Vote:September 20th, 2011 at 10:48 pm
Ah yes, “Plamegate”. Always a good laugh to hear how Bush outed someone who’s supposedly secret identity was already published in “Who’s Who”.
But also sobering at just how easy it is for the left to paint themselves as a victim when in fact they are the aggressor.
Vote:September 20th, 2011 at 11:25 pm
“Given that the terrorists killed themselves by flying planes into buildings I find it hard to believe that death is much of a deterrant.”
Vote:Deterrence isn’t necessary if they’re dead.
September 20th, 2011 at 11:40 pm
Problem is Gump, our Ed has a habit of inserting his ideological biases, which results in non-facts. Look at this:
You need to be careful of Ed’s “facts.” Since we now know that Saddam did not have a WMD programme, why would he want to import uranium? In fact, we also now know that Wilson’s (Plame’s hubby) report was acccurate. you would have to ask Ed why he clings to the discredited justification for yet another US orchestrated orgy of killing “others.”
I think eventually, when the protagonists are no longer with us, we will find Dick Cheney and Karl Rove’s fingerprints all over this one. The rest are just the fall guys.

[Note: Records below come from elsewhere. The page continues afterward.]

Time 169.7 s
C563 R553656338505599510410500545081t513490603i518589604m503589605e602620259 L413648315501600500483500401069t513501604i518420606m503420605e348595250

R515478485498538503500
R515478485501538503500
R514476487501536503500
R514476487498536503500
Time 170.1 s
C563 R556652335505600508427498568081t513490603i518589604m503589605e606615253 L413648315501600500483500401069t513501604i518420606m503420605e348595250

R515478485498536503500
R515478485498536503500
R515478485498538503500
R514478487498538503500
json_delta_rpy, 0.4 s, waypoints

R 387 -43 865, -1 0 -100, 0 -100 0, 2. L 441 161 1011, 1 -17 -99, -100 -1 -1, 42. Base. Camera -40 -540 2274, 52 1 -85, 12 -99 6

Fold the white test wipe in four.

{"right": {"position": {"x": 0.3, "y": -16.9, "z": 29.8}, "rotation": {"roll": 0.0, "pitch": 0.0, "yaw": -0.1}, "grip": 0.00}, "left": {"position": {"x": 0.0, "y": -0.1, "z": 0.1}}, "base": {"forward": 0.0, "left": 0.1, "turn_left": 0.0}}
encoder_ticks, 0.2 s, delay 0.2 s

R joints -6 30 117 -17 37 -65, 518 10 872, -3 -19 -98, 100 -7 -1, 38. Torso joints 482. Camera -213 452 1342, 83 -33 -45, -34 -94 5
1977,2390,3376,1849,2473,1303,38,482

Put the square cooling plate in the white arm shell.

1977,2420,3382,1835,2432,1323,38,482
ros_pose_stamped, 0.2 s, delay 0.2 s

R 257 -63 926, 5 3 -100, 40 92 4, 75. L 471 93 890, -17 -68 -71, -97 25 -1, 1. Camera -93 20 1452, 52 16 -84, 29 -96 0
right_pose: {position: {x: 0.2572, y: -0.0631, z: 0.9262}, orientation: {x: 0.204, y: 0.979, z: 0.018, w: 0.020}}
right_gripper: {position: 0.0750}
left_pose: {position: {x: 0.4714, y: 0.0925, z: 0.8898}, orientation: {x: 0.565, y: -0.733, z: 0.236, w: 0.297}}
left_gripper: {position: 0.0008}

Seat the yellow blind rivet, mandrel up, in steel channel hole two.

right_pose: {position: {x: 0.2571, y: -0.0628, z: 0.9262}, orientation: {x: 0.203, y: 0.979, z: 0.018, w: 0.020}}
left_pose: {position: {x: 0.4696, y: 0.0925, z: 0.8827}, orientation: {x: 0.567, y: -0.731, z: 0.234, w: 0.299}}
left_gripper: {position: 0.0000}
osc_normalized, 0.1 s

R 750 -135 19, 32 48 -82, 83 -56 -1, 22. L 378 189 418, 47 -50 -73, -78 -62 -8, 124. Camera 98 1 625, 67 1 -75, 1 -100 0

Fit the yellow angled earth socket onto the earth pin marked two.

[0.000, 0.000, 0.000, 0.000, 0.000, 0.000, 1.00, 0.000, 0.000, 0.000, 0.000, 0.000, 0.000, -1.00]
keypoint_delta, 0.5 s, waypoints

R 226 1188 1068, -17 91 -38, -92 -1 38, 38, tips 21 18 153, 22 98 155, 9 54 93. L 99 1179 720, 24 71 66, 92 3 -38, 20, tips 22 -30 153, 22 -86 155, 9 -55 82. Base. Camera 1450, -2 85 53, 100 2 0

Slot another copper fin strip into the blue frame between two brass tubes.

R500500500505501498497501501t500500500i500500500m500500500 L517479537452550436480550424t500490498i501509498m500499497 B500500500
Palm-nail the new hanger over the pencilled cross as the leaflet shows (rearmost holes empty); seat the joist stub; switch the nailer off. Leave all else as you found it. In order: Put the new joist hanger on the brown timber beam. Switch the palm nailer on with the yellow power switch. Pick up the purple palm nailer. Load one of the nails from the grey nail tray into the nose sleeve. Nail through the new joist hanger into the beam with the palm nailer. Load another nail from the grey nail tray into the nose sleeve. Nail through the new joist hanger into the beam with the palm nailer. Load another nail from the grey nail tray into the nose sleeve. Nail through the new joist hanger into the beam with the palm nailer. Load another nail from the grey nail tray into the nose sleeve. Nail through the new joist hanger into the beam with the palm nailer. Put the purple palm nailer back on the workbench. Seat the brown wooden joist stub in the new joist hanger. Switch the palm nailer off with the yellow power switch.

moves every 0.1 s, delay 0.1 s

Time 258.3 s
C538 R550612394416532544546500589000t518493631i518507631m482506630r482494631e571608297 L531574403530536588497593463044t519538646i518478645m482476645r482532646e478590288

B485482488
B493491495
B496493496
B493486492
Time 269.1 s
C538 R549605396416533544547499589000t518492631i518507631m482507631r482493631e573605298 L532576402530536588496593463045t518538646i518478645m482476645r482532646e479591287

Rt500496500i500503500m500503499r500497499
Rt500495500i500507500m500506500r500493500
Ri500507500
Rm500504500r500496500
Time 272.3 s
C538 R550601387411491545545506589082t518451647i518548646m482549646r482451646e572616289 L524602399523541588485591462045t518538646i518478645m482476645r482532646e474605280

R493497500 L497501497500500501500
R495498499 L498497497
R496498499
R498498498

But that’s just my opinion.
Vote:September 21st, 2011 at 6:48 am
Luc
I thought the deal with the Niger yellowcake was that although the Iraqis had made some attempt, there was never any likelihood of them achieving a supply from Niger. Wilson confirmed this, but his report was willfully misinterpreted and used as a basis of GWB’s assertion. When Wilson wrote about this, his wife was ‘outed’ by the administration.